Maintain OVERWEIGHT on the S-REITs sector

  • We continue to view REITs as a stable yield investment. We believe that SREITs may emerge stronger will more future-ready portfolios, resulting in a re-rating of the SREITs sector due to:
    1. Acceptance of higher gearing levels will benefit REITs.
    2. COVID-19 accelerated phasing-in of future trends, creating opportunities for landlords.
    3. Tried and tested – REITs remain an attractive yield play.
    4. A better entry price – S-REIT yield spread at the -0.6 SD level.
    5. Recovery in prices and low interest rates presents conducive environment for acquisition.

Top-down view (unchanged)

  • We like the Commercial and Industrial sub-sectors due to tapering office supply after the surge in supply in the prior two to three years, and the AEI and redevelopment opportunities for the Industrial sector.

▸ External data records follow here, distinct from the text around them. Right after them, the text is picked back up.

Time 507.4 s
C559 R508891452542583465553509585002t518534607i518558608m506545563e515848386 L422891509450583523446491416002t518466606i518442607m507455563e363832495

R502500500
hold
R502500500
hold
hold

The tenants in these two sectors are also less affected by the COVID-19 outbreak.
  • We are cautious on the Hospitality and Retail sub-sector due softer tourism sentiment and retail outlook, exacerbated by lingering fears of another wave of COVID-19 outbreak.

Tactical bottom-up view (unchanged)

  • REITs that can better weather through the rising interest rate environment would be those with:
    1. Well-distributed lease expiries;
    2. High-interest coverage;
    3. Long weighted average debt to maturity; and
    4. percentage of guaranteed revenue through “fixed” or “stable” leases.